If there is to be a filibuster, make it a real filibuster
If there is to be a filibuster, make it a real filibuster
While many U.S. senators are uneasy about the federal government committing billions of dollars for loans to struggling U.S. automakers, a majority recognizes that the alternative would be a disaster.
Wednesday, while the House was working toward assumed passage of a plan, Senate Minority Leader Mitch McConnell, R-Ky., predicted that the legislation would need 60 votes, not 51, to pass in the Senate, because some members of his party were planning a filibuster.
Senate Majority Leader Harry Reid, D-Nev., should make it clear that if there is a filibuster, it will have to be an old-fashioned one, where those who oppose passage actually have to take to the Senate floor and continue speaking to keep a vote from being held.
Quick and easy filibusters
Filibusters have become sanitized affairs, that end quickly when it becomes clear that the majority party does not have the 60 votes necessary for cloture (a motion to limit debate and call the question for a simple majority vote). The Republicans have already conducted 97 such nearly painless filibusters in the 110th Congress.
Help for the auto industry has become a largely partisan battle, one in which most Democrats support help for the domestic auto industry while most of the opposition comes from Republicans. A laudable exception is Ohio’s George V. Voinovich.
Those Republicans who feel strongly enough about the issue to threaten a filibuster apparently include Sens. Richard Shelby, R-Ala.; John Ensign, R-Nev.; Jim DeMint, R-S.C.; David Vitter, R-La. and Tom Coburn, R-Ok. They are a mixture purists who see a bailout as an affront to free enterprise and good old boys who are more concerned about the foreign car makers with plants in their southern states than they are about Detroit.
So let them filibuster. It’s not as tough as it was in the old days, when, for instance, South Carolina’s Strom Thurmond set the record, speaking more than 24 hours straight against the Civil Rights Act of 1957. The senators can share filibuster duty, as long as they abide by certain rules, and until 60 senators vote to shut them up, nothing else gets done on the floor of the Senate.
So let them talk for a day, a week or two weeks. Make them talk.
And if they are still talking when General Motors throws up its hands and goes into bankruptcy court — which for a number of reasons it might well do before the end of the calendar year if help isn’t forthcoming — the nation will be able to look at those senators who blocked the legislation and know who to thank.
Who will care?
Workers at auto parts suppliers in each of the 48 contiguous states will know who to thank when their plants start closing. Along Main Streets in all 50 states, people will know who to thank when hundreds of auto dealerships are boarded-up. Teamsters will know who to thank when trucking companies go out of business. The voters will know who to thank as they see GM pensions shifted to the Pension Benefit Guarantee Corp. Doctors, dentists and hospitals will know who to thank when their bills are no longer paid by GM health insurance. Banks and credit card companies will know who to thank for their uncollectable debt. Realtors will know who to thank when even more home foreclosures make a bad real estate market worse. Charities will know who to thank when donations dry up. And Republican and Democratic local politicians will know who to thank when tax receipts drop and they have to cut services.

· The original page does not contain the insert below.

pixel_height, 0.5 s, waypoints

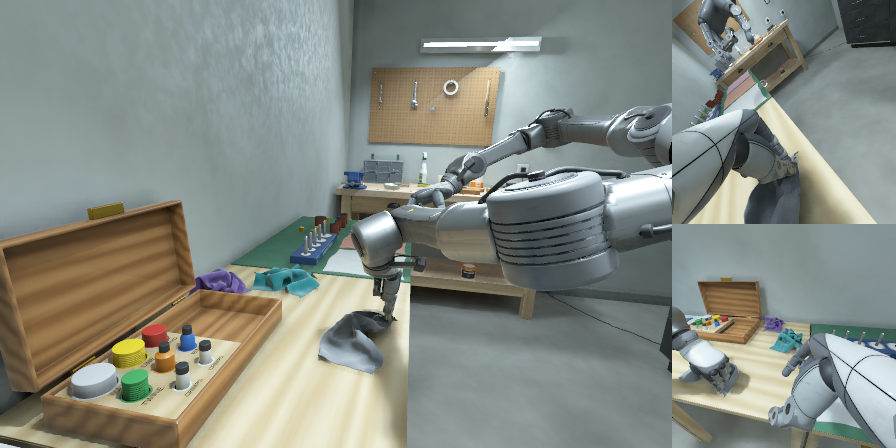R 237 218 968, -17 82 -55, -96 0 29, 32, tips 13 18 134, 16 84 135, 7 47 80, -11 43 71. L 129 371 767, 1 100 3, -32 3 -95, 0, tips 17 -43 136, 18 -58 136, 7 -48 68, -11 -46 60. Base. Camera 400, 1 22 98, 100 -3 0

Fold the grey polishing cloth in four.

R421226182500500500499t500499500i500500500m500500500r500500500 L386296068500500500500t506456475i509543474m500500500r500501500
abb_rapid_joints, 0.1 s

If a handful of Republicans want to launch a filibuster against this bill and if enough of their fellow Republicans hold the line with them and don’t support cloture, so be it.
Today, public opinion is marginally against a bailout of the auto industry — though not as strongly opposed as polls showed people to be against bailouts for the banking industry.
Frankly, most people hear “bailout” and they’re against it; they don’t think through the possible ramifications of inaction. The thinking is supposed to be done by their representatives; that’s the nature of a republic, as opposed to a pure democracy.
If some Republicans are convinced that helping the U.S. auto industry is a horrible idea — some of them blithely suggest bankruptcy as if that’s the best thing a company can do — let them demonstrate the depth of their convictions. Let them stand on the Senate floor and talk until Detroit’s Big Three are reduced to the Big Two or the Big One or the Big None.
Then the voters can decide who had the better idea: throw Detroit a lifeline or let it drown.